Screening of SSc-ILD is high among pulmonologists and rheumatologists. Decision-making on diagnosis and follow-up is similar between specialties, but there are variations in their frequency and indications. Further research is needed to evaluate how to adapt recommendations for assessing SSc-ILD in different settings.

摘要

简介

间质性肺病是系统性硬化症患者死亡的主要原因。目前,哥伦比亚在系统性硬皮病相关间质性肺病(SSc-ILD)的筛查、重新筛查、诊断和随访实践方面缺乏共识。

方法

我们进行了一项针对 SSc-ILD 患者临床实践的结构化调查。
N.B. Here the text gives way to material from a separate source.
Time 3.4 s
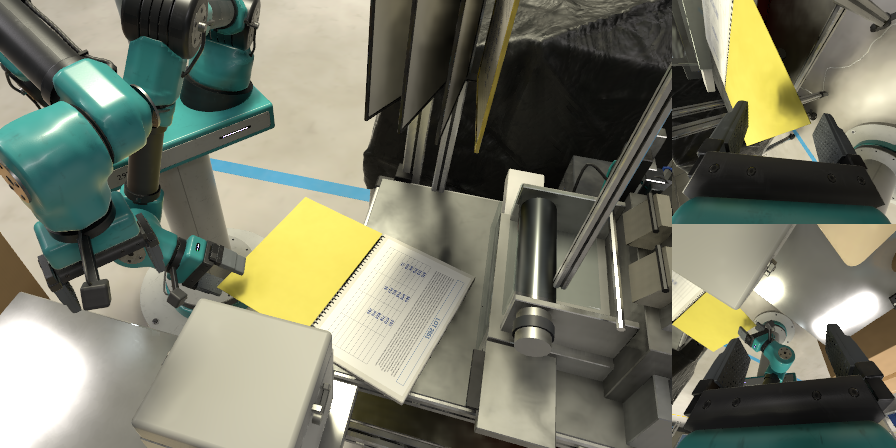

邀请了 Colombian Association of Pulmonology and Thoracic Surgery (Asoneumocito) 和 Colombian Association of Rheumatology (Asoreuma) 的成员自 2023 年 3 月至 2023 年 5 月参加。

结果

我们调查了 51 名肺科医生和 44 名风湿病医生。总体而言,51.6%的人表示可以获得ILD 多学科团队讨论。在 95 名参与者中,78.9%的人一旦确诊系统性硬化症,就会常规进行胸部高分辨率计算机断层扫描。这种做法在风湿病医生中更为常见(84.1%),而在肺科医生中则较为少见(74.5%)。如果基线图像为阴性,约一半的参与者会每年通过计算机断层扫描重新筛查患者(56.8%)。诊断系统性硬化症后,最常进行的检查是肺量测定(81.1%)、一氧化碳弥散量(80.0%)和 6 分钟步行试验(55.8%)。在随访期间,参与者主要每 6 个月考虑重复进行肺功能检查。

结论

肺科医生和风湿病医生对 SSc-ILD 的筛查率较高。在诊断和随访方面,各专业之间的决策相似,但在频率和适应症方面存在差异。需要进一步研究来评估如何在不同环境中调整评估 SSc-ILD 的建议。